Z-score works well for normally distributed data.

IQR Method (Interquartile Range)

More robust to extreme values:

IQR outlier detection
df = pd.DataFrame({
'price': [100, 110, 105, 115, 1000, 108, 112, 107]
})

# Calculate IQR
Q1 = df['price'].quantile(0.25)
Q3 = df['price'].quantile(0.75)
IQR = Q3 - Q1

# Define outlier bounds
lower_bound = Q1 - 1.5 * IQR
upper_bound = Q3 + 1.5 * IQR

# Find outliers
outliers = df[(df['price'] < lower_bound) | (df['price'] > upper_bound)]
# price
# 4 1000

# Filter out outliers
df_clean = df[(df['price'] >= lower_bound) & (df['price'] <= upper_bound)]

IQR method is the basis for box plots and works for skewed data.

Percentile Method

Simple approach using percentiles:

Percentile-based outlier detection
df = pd.DataFrame({
'value': range(100) + [1000, 2000] # Two outliers
})

# Remove top/bottom 1%
lower = df['value'].quantile(0.01)
upper = df['value'].quantile(0.99)

df_clean = df[(df['value'] >= lower) & (df['value'] <= upper)]

# Or remove values beyond 95th percentile
threshold = df['value'].quantile(0.95)
df[df['value'] <= threshold]

Visual Detection

Visual outlier detection
import matplotlib.pyplot as plt

df = pd.DataFrame({
'value': [10, 12, 11, 13, 100, 14, 12, 11]
})

# Box plot (shows outliers as points)
df.boxplot(column='value')

# Histogram
df['value'].hist(bins=20)

# Scatter plot for relationships
df.plot.scatter(x='col1', y='col2')

Visual inspection helps identify outliers that statistics might miss.

Handling Outliers

Remove Outliers

Removing outliers
df = pd.DataFrame({
'age': [25, 30, 28, 150, 35, 29], # 150 is outlier
'salary': [50000, 60000, 55000, 58000, 1000000, 52000] # 1M is outlier
})

# Remove using IQR for each column
def remove_outliers_iqr(df, column):
Q1 = df[column].quantile(0.25)
Q3 = df[column].quantile(0.75)
IQR = Q3 - Q1
lower = Q1 - 1.5 * IQR
upper = Q3 + 1.5 * IQR
return df[(df[column] >= lower) & (df[column] <= upper)]

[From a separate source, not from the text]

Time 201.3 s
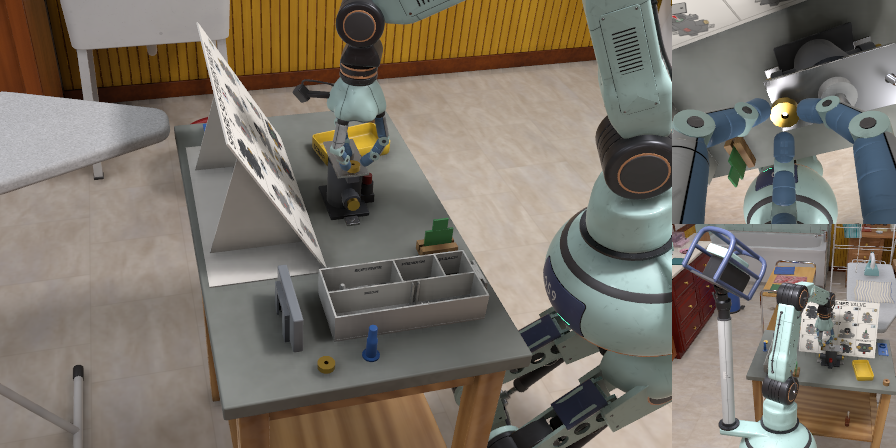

df_clean = remove_outliers_iqr(df, 'age')
df_clean = remove_outliers_iqr(df_clean, 'salary')

Cap Outliers (Winsorization)

Replace extreme values with threshold values:

Cap outliers instead of removing
df = pd.DataFrame({
'value': [1, 2, 3, 100, 4, 5, 200]
})

# Cap at 5th and 95th percentiles
lower = df['value'].quantile(0.05)
upper = df['value'].quantile(0.95)

df['value_capped'] = df['value'].clip(lower=lower, upper=upper)
# value value_capped
# 0 1 1
# 1 2 2
# 2 3 3
# 3 100 5 # Capped
# 4 4 4
# 5 5 5
# 6 200 5 # Capped

# Or manually
df['value_capped'] = np.where(df['value'] > upper, upper,
np.where(df['value'] < lower, lower, df['value']))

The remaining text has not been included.